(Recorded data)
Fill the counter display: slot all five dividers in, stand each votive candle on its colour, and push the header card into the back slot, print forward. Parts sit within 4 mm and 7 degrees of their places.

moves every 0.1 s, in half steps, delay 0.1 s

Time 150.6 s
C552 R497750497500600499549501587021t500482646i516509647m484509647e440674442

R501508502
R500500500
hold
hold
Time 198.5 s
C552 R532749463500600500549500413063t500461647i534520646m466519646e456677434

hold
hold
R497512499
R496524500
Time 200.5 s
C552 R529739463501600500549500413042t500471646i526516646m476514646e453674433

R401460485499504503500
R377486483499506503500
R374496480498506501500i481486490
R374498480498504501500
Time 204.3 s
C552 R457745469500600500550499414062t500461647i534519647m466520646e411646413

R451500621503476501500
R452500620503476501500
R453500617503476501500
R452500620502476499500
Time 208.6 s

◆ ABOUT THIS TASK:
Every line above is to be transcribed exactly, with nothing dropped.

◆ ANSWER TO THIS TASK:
Fill the counter display: slot all five dividers in, stand each votive candle on its colour, and push the header card into the back slot, print forward. Parts sit within 4 mm and 7 degrees of their places.

moves every 0.1 s, in half steps, delay 0.1 s

Time 150.6 s
C552 R497750497500600499549501587021t500482646i516509647m484509647e440674442

R501508502
R500500500
hold
hold
Time 198.5 s
C552 R532749463500600500549500413063t500461647i534520646m466519646e456677434

hold
hold
R497512499
R496524500
Time 200.5 s
C552 R529739463501600500549500413042t500471646i526516646m476514646e453674433

R401460485499504503500
R377486483499506503500
R374496480498506501500i481486490
R374498480498504501500
Time 204.3 s
C552 R457745469500600500550499414062t500461647i534519647m466520646e411646413

R451500621503476501500
R452500620503476501500
R453500617503476501500
R452500620502476499500
Time 208.6 s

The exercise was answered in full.